Я уставилась на звезду, но разум мой лишь прыгал от одной мысли к другой.

— Ты во сколько завтра снимаешься с места? — спросила я.

— С первыми лучами.

— Я тоже, — сказала я. Я не хотела прощаться с ним завтра утром. Мы с Триной и Стейси решили идти и ночевать вместе в течение следующей пары дней, но Брент двигался быстрее нас, и это означало, что он пойдет один.

— Ну что, ты загадала свое желание? — спросил он.

— Все еще думаю.

— Сейчас для желаний самое время, — заметил он. — Это ведь наша последняя ночь в Сьерра-Неваде.

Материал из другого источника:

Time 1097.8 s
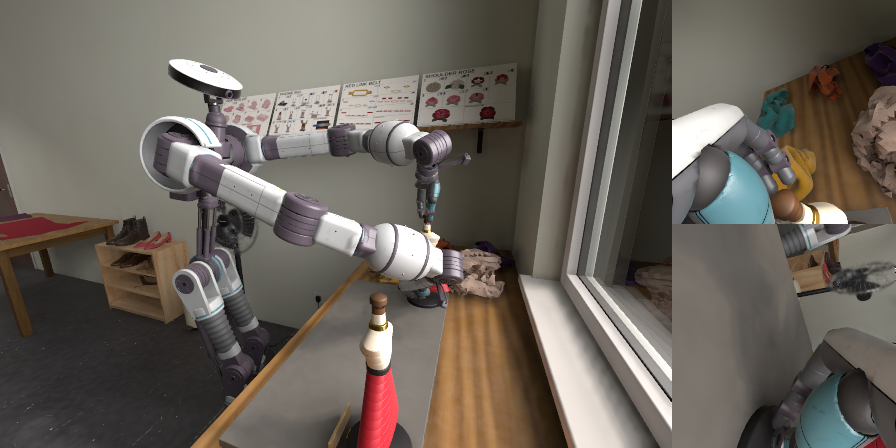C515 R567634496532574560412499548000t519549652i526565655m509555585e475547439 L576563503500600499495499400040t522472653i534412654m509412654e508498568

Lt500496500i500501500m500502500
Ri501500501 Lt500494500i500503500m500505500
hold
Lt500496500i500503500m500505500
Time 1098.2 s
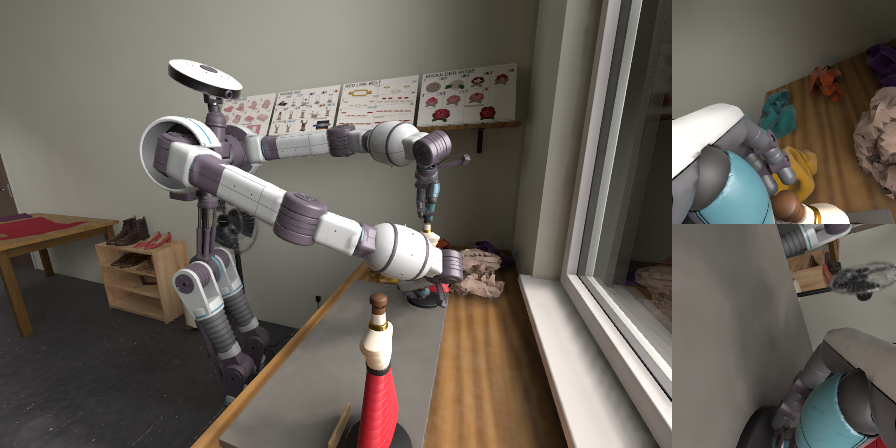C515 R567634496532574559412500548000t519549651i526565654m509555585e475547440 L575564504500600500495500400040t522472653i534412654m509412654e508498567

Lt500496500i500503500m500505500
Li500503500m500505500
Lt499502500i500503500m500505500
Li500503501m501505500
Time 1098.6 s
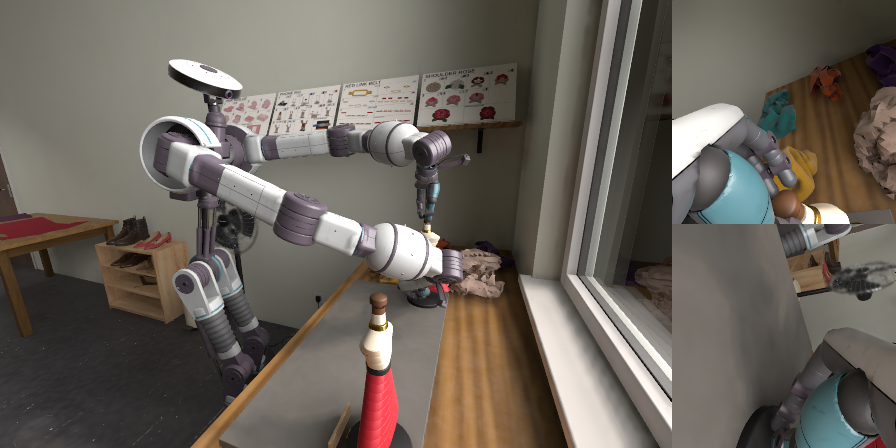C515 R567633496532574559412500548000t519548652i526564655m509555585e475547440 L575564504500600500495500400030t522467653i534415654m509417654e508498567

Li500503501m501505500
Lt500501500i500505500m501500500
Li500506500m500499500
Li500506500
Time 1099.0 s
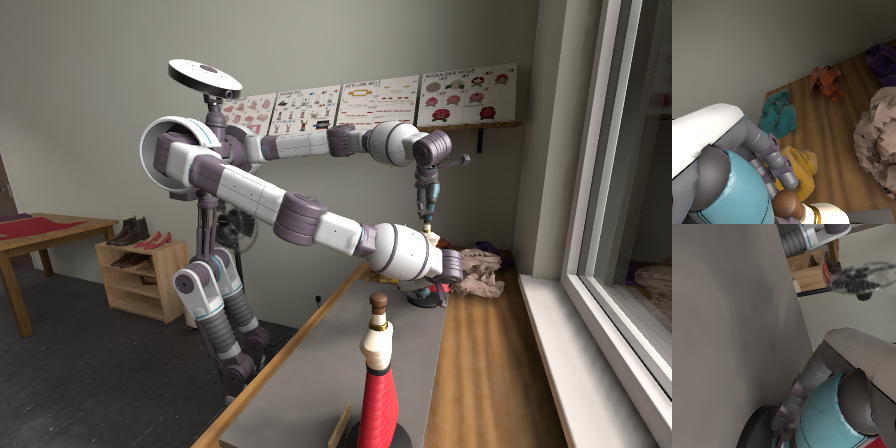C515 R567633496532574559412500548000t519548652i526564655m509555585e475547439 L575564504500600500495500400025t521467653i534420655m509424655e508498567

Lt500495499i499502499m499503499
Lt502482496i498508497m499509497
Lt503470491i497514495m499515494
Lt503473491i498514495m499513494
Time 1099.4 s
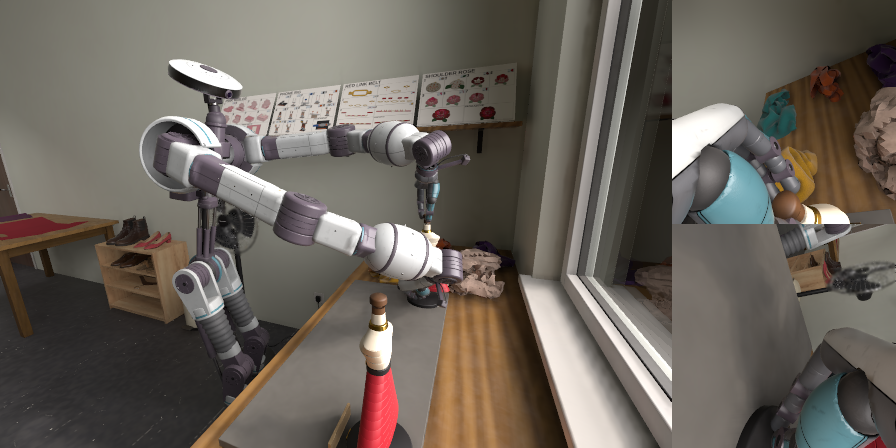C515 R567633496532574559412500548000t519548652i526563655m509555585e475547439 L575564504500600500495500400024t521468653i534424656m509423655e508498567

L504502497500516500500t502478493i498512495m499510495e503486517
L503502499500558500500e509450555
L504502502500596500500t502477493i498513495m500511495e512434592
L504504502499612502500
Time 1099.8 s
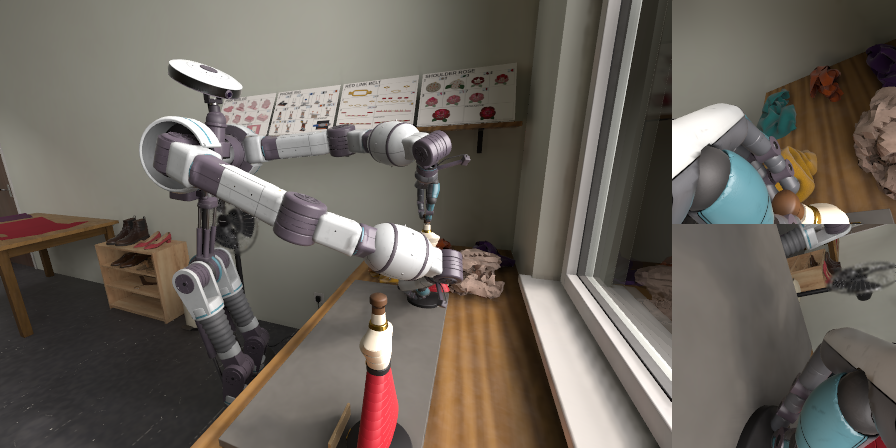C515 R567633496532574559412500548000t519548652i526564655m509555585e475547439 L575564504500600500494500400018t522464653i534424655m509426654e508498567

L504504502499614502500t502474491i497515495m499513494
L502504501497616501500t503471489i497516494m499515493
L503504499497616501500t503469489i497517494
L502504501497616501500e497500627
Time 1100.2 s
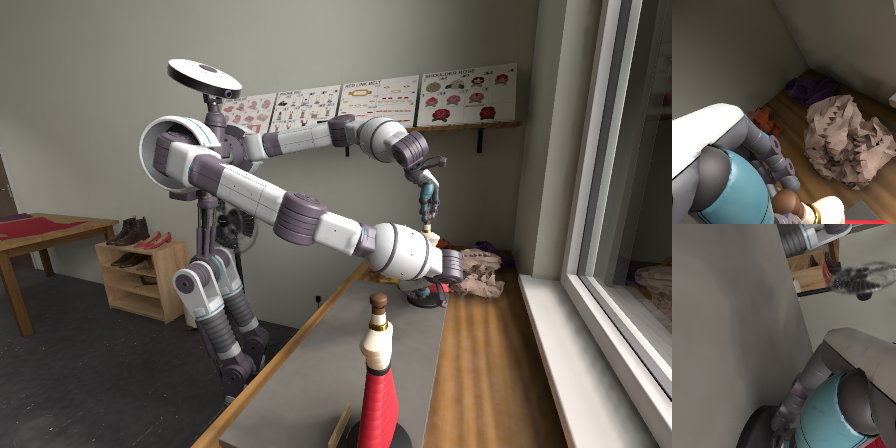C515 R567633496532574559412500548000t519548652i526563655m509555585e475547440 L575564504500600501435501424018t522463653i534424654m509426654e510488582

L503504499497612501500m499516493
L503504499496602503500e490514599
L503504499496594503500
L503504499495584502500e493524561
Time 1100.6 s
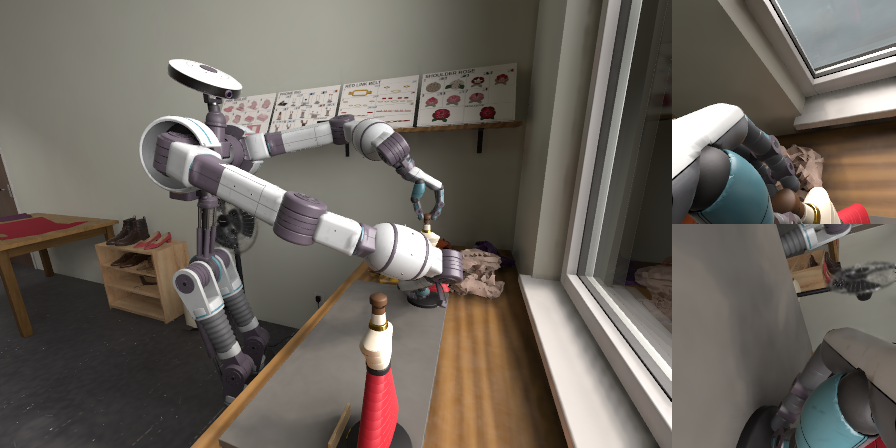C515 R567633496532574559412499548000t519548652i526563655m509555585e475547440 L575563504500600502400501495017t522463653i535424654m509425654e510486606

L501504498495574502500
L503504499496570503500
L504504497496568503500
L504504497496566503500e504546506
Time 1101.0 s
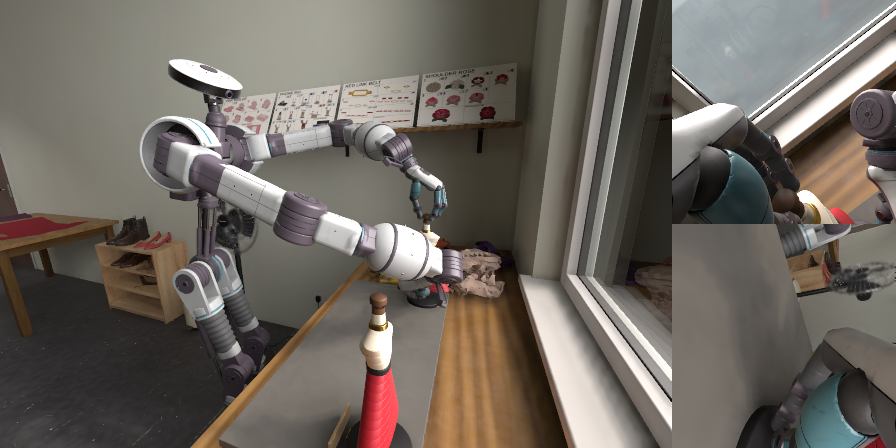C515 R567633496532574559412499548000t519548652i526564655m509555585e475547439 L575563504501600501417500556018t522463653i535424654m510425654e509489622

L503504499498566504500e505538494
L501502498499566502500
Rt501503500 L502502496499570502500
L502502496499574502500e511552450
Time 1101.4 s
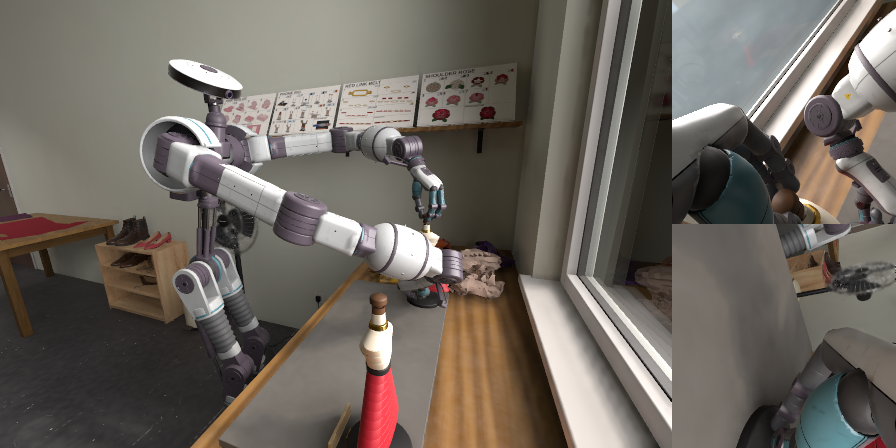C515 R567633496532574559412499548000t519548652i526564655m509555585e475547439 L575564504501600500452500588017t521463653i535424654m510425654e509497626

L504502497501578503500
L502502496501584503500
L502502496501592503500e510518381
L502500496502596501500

— Прощай, Хребет Света, — сказала я небу.

— Ты могла бы пожелать себе лошадь, — предположил Брент. — Тогда тебе не пришлось бы беспокоиться о своих ногах.

Я взглянула на него в темноте. Это было верно — МТХ был открыт и для пеших туристов, и для вьючных животных, хотя я еще не встречалась ни с одним всадником на маршруте. — У меня когда-то была лошадь, — сказала я, снова обращая взгляд к небу. — На самом деле даже две.

— Ну, тогда тебе повезло, — сказал он. — Не у каждого есть лошадь.

Несколько минут мы молчали.

Я загадала свое желание.

 

 

Часть четвертая

В глуши

 

 

Когда не имел я крова,

Сделал я кровом своим Отвагу.

 

Роберт Пински «Песнь самурая»

 

Никогда, никогда, никогда не сдавайтесь.

Уинстон Черчилль

 

Вырваться из клетки

 

Я стояла на обочине шоссе сразу на выезде из городка Честер, пытаясь поймать попутку, когда мужчина, сидевший за рулем серебристого «Крайслера», притормозил и вышел из машины. За истекшие пятьдесят с чем-то часов я прошла около 80 километров со Стейси, Триной и ее псом от Белден-Тауна до местечка под названием Стовер-Кемп. Но мы расстались минут десять назад, когда рядом с нами остановилась пара в маленькой «Хонде», объявив, что у них в машине есть место только для двух из нас. «Поезжай ты, — говорили мы друг другу. — Нет, поезжайте вы», — пока я не настояла на том, чтобы Стейси и Трина забрались в машину, и не запихнула вслед за ними Одина, которому предстояло сидеть, где получится. Я уверила их, что со мной все будет в порядке.

«И все будет в порядке», — думала я, пока водитель «Крайслера» шел ко мне по покрытой гравием обочине дороги, хотя и ощутила тошнотворный трепет в желудке, пытаясь определить за доли секунды, каковы его намерения. Он вроде бы выглядел довольно приличным парнем, на пару лет старше меня. Да нет, он и вправду отличный парень, решила я, бросив взгляд на бампер его автомобиля. На бампере была зеленая наклейка, которая гласила «Представь себе мир во всем мире».

Существовал ли в истории хотя бы один серийный убийца, который пытался представить себе мир во всем мире?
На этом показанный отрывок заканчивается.